The research program now directly attributes recent natural disasters such as the mammoth hurricanes down South and the insane wildfires out West to climate change.

“The impacts of climate change are already being felt in communities across the country,” the Fourth National Climate Assessment reads. “More frequent and intense extreme weather and climate-related events, as well as changes in average climate conditions, are expected to continue to damage infrastructure, ecosystems and social systems that provide essential benefits to communities. Future climate change is expected to further disrupt many areas of life.”

The report contradicts President Trump’s position on global warming — that it’s a hoax.

The story of this report — about an issue consequential to all of our lives — was barely a blip on the national radar screen amid the frantic (albeit vital) coverage of Special Counsel Robert Mueller’s Russian collusion probe and the start of the holiday shopping season. But in 2019, we must start paying attention again to the issue of climate change.

Scientists with the United Nations’ Intergovernmental Panel on Climate Change say we are approaching a point of reckoning, when there will be no returning to the Earth as it was — a relatively safe cocoon for humans and billions of other creatures, with a relatively stable, mostly predictable climatic system.

As carbon dioxide, methane and water vapor from fossil-based power plants, factories and vehicles accumulate in the atmosphere, those three gases trap more infrared heat, warming the Earth at an accelerating pace. The point of no return, when the Earth’s climate will destabilize for centuries, perhaps millennia, is 450 parts per million of carbon dioxide in the atmosphere. We reached 400 ppm in 2013, according to NASA.

A warmer Earth means warmer oceans, which means stronger hurricanes, which is bad news for an island that juts out into the Atlantic Ocean — like Long Island.

The world’s nations decided in the Paris Climate Agreement of 2015 to work collectively to limit greenhouse gas emissions. Countries began signing the treaty on April 22, 2016 — Earth Day. The U.S. was among the signatories — and chief architects — of the accord. Some 194 states and the European Union signed it, and it will take effect in 2020.

Then along came Trump, who announced in the Rose Garden in June 2017 that he would withdraw the U.S. from the Paris Agreement. Here’s the thing: The U.S. State Department continues to send envoys to the ongoing climate talks in Bonn, Germany. Why? Because, technically, the U.S. cannot withdraw from the accord until the day after the 2020 presidential election, according to the original treaty.

So, no pressure, but the next presidential election might well determine the fate of the Earth’s climate and all of humanity. Hyperbole? Perhaps. But the next election will decide whether the U.S. rejoins the world’s nations in a massive effort to solve a pressing global problem, or whether it will go it alone, rejecting international consensus. If Trump were re-elected, surely he would pull the U.S. out of the Paris accord for good. A new president could, however, if he or she chose, continue to abide by the agreement.

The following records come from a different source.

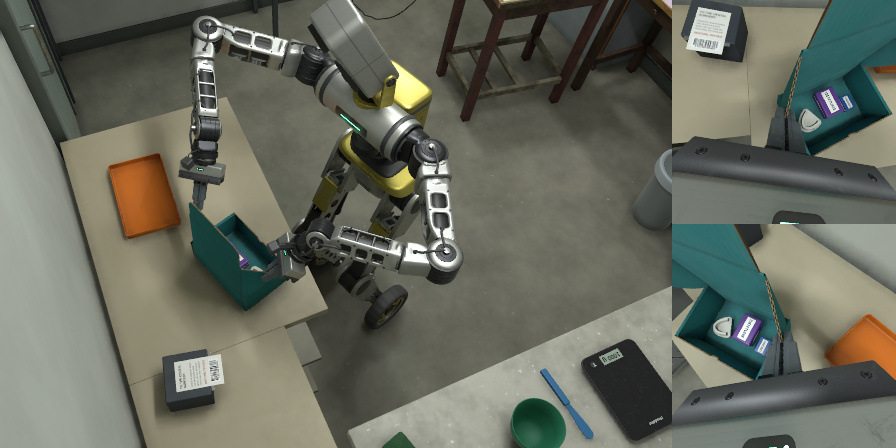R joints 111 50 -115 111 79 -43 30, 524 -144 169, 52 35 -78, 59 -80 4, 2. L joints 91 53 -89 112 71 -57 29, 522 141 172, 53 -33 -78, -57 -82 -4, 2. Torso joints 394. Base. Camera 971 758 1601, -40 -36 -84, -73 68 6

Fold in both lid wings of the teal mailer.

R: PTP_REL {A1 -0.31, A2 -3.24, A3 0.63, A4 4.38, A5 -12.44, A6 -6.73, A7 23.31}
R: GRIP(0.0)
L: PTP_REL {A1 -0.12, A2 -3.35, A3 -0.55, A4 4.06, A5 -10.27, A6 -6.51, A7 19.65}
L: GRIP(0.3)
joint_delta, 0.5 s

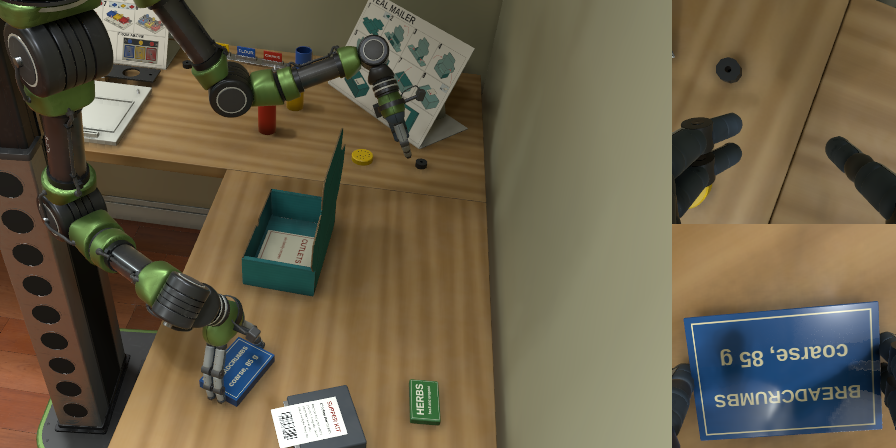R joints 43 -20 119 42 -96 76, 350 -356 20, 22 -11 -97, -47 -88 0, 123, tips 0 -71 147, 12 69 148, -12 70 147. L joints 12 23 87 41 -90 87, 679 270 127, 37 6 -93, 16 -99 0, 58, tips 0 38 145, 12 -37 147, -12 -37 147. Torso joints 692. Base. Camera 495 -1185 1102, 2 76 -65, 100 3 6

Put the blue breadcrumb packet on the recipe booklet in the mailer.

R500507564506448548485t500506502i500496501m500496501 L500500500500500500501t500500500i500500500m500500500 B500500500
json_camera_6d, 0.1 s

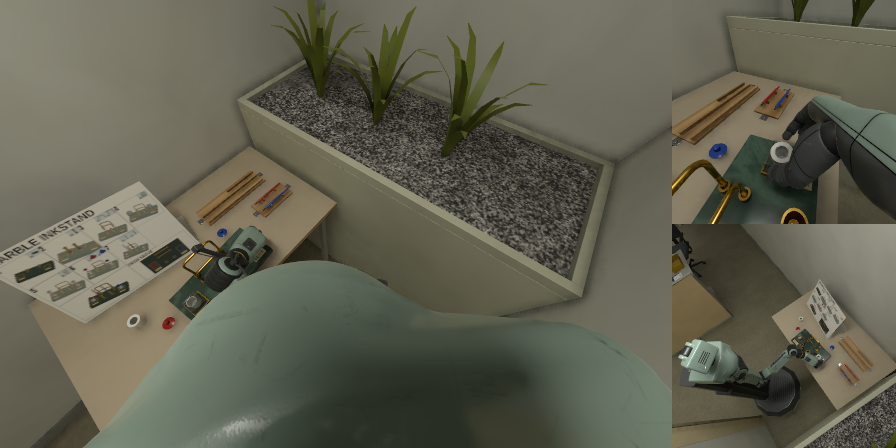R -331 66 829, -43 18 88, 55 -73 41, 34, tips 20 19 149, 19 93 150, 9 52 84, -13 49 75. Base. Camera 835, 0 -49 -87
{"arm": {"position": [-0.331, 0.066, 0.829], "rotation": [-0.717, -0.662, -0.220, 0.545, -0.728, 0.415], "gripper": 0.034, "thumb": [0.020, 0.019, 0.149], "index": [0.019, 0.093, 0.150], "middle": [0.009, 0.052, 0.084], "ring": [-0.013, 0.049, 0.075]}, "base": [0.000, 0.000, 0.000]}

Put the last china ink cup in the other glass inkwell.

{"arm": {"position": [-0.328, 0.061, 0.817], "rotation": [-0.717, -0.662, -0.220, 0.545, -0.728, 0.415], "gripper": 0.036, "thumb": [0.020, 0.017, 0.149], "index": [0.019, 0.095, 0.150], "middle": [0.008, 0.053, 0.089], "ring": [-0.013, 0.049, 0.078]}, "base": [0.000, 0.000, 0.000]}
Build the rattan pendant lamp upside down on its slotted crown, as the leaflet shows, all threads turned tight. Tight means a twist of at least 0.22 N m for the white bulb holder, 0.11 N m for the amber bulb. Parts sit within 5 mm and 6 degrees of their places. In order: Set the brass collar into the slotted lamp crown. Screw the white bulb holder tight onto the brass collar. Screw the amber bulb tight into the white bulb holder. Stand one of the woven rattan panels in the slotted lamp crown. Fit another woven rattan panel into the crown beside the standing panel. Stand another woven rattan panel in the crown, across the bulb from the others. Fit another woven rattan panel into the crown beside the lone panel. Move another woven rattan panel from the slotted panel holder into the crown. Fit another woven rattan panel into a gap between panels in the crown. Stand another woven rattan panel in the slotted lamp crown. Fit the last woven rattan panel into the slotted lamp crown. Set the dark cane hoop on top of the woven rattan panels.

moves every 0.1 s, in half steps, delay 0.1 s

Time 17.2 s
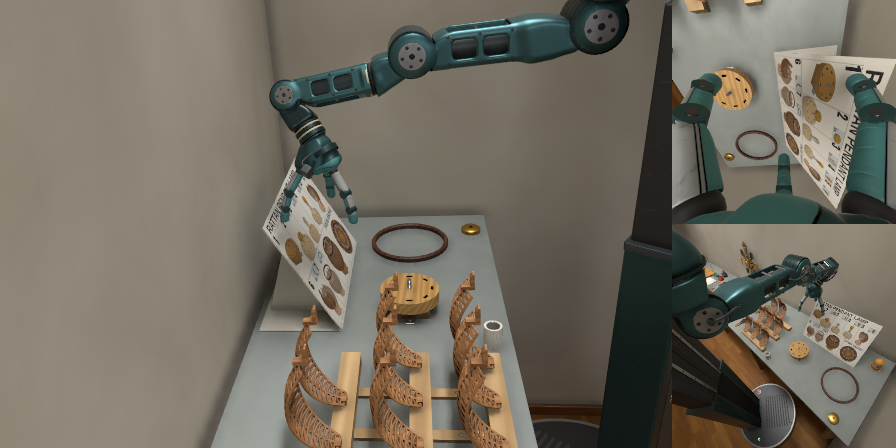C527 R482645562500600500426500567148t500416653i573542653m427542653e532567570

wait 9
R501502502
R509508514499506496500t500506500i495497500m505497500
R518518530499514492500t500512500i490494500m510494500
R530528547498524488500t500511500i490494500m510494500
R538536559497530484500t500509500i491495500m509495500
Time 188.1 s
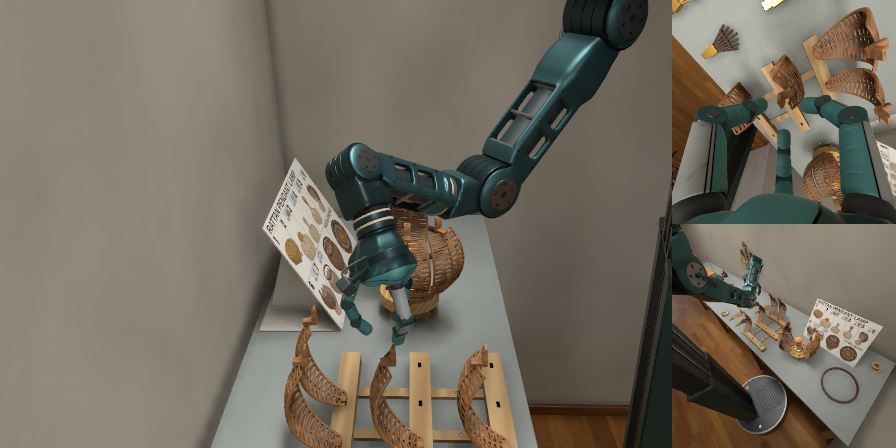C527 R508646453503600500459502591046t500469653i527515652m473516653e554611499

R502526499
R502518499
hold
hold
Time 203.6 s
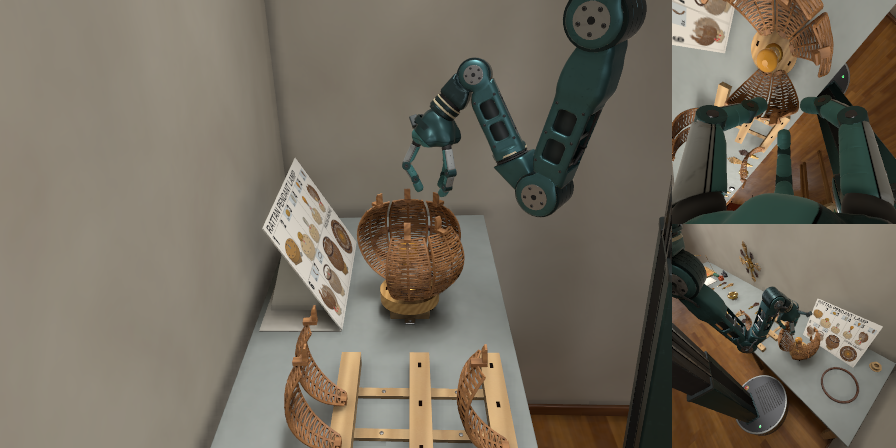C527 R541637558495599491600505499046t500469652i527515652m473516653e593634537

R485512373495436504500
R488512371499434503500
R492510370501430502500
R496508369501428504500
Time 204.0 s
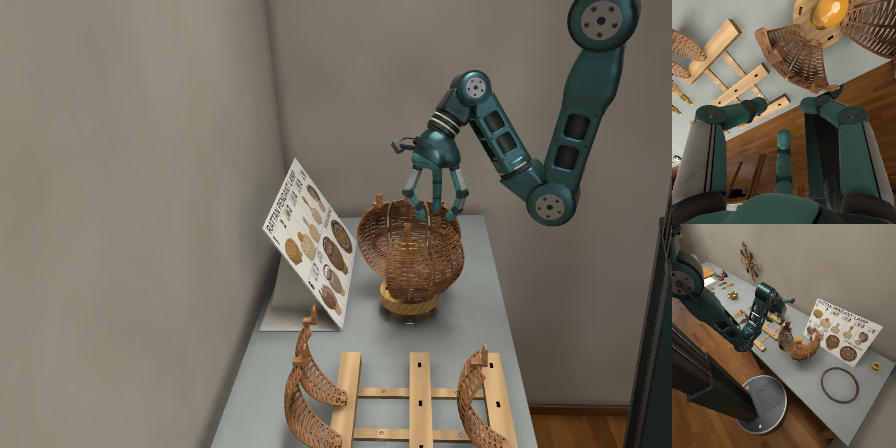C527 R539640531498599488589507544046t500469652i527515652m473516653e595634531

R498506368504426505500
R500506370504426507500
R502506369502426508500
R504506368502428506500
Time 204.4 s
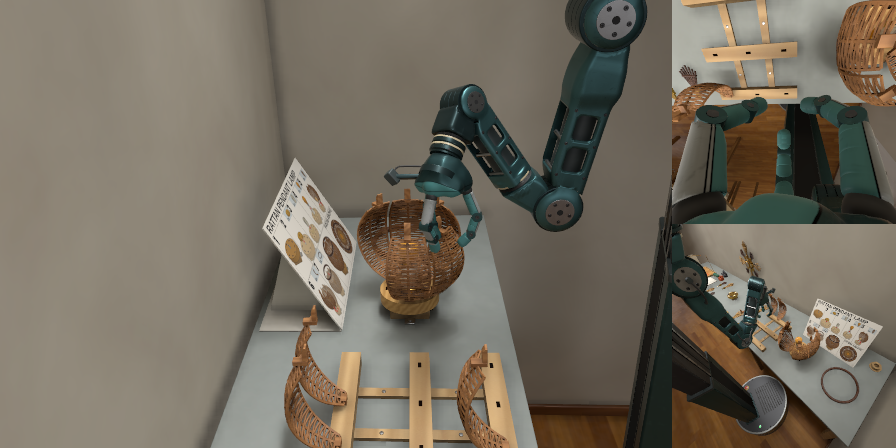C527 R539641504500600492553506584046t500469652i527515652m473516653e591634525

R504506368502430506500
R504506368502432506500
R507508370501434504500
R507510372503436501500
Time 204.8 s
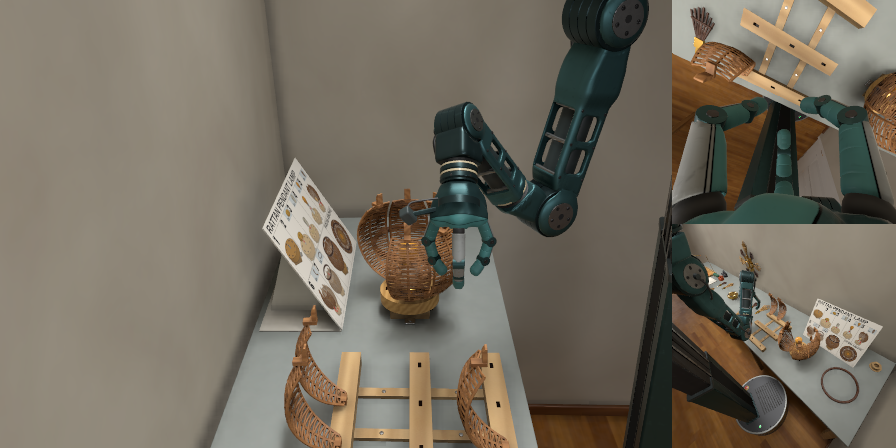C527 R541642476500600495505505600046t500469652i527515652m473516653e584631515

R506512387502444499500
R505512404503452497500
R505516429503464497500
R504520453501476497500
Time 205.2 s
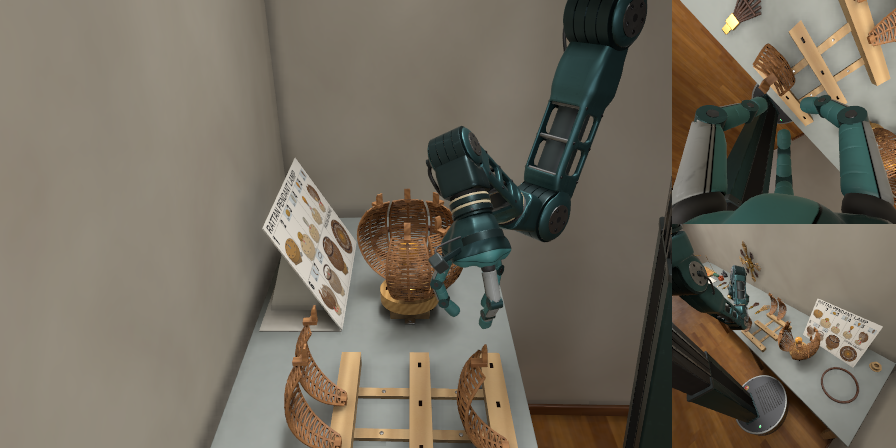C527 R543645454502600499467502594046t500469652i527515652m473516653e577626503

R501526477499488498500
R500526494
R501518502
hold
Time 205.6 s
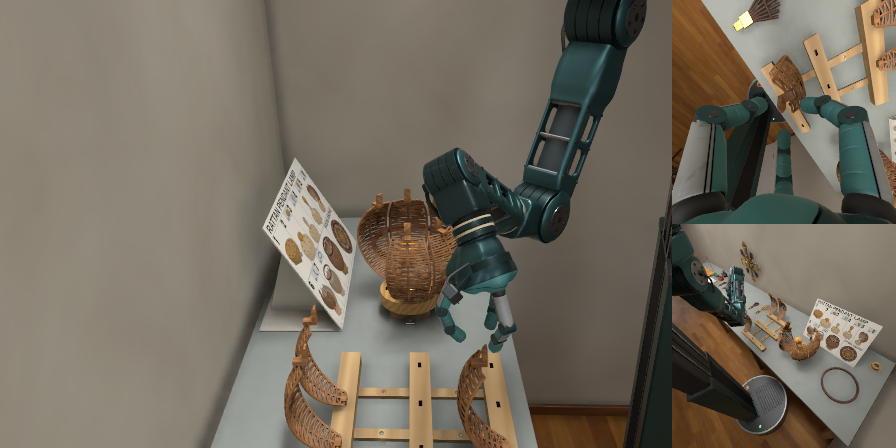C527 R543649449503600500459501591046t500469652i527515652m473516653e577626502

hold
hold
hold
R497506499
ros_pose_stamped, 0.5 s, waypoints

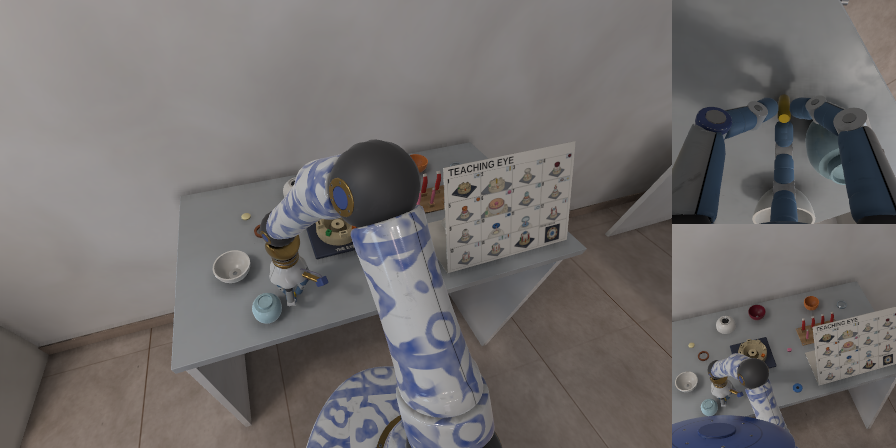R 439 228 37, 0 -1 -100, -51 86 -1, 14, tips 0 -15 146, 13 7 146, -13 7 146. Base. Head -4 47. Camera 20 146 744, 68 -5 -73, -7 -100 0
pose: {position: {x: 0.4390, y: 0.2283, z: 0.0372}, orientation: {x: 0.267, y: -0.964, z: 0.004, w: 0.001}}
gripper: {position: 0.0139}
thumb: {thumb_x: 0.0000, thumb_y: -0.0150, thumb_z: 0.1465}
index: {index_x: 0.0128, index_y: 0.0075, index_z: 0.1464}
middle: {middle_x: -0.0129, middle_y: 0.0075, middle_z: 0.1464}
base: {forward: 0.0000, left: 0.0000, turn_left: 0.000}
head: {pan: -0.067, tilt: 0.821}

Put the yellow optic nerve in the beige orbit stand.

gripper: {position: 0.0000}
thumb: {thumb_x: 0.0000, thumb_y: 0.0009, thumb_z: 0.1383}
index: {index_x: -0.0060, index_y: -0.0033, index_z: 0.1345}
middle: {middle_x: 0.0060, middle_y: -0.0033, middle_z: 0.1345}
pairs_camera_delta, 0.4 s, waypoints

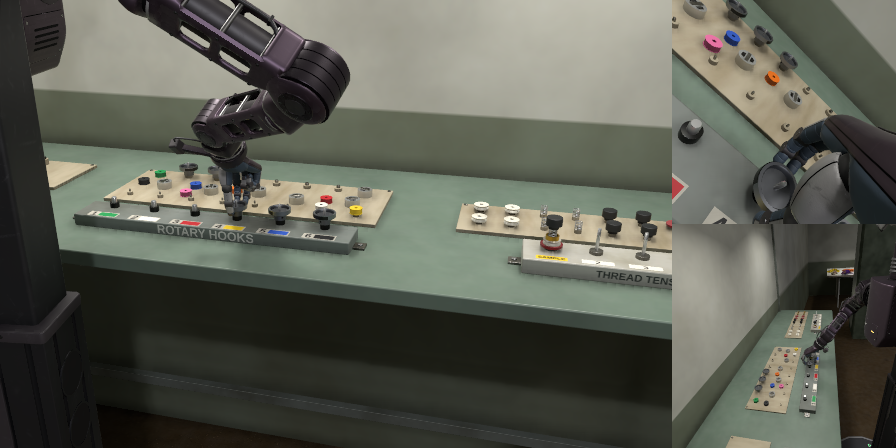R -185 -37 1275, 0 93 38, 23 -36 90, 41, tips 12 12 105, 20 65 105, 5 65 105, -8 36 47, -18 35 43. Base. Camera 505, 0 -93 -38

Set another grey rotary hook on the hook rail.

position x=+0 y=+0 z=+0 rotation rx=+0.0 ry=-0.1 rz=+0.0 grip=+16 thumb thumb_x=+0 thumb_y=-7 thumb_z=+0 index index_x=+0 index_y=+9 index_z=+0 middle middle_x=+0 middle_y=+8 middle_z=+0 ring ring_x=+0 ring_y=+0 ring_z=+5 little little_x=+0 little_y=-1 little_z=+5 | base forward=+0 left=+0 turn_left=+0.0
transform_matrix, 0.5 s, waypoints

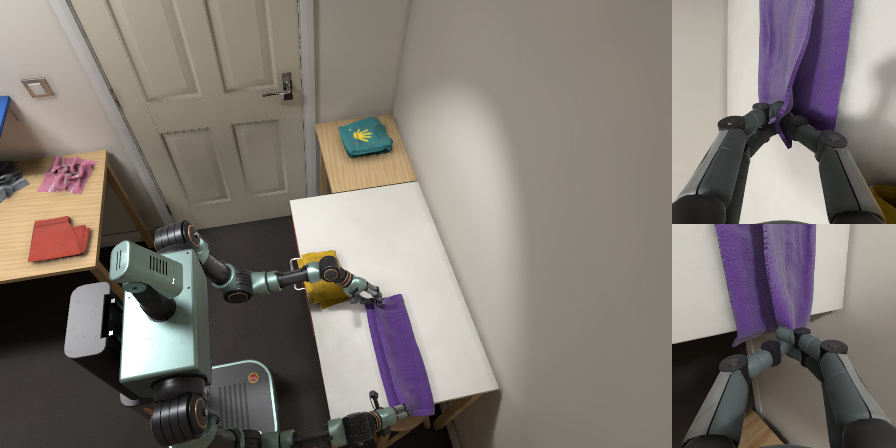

Thirteen miles east of Montauk and three miles off Block Island, R.I., five 550-foot-tall windmills now sit in the Atlantic, producing wind-driven energy, free of fossil fuels — no coal, no oil, no natural gas — and producing no greenhouse gases. There are proposals for more windmills off Long Island. A 15-turbine wind farm is planned in the waters 30 miles off Montauk. Another farm, similar in size, has been proposed for the waters 20 to 30 miles south of Long Beach.

Despite claims to the contrary, we must recognize that climate change is real — very real — and renewable energy is our future.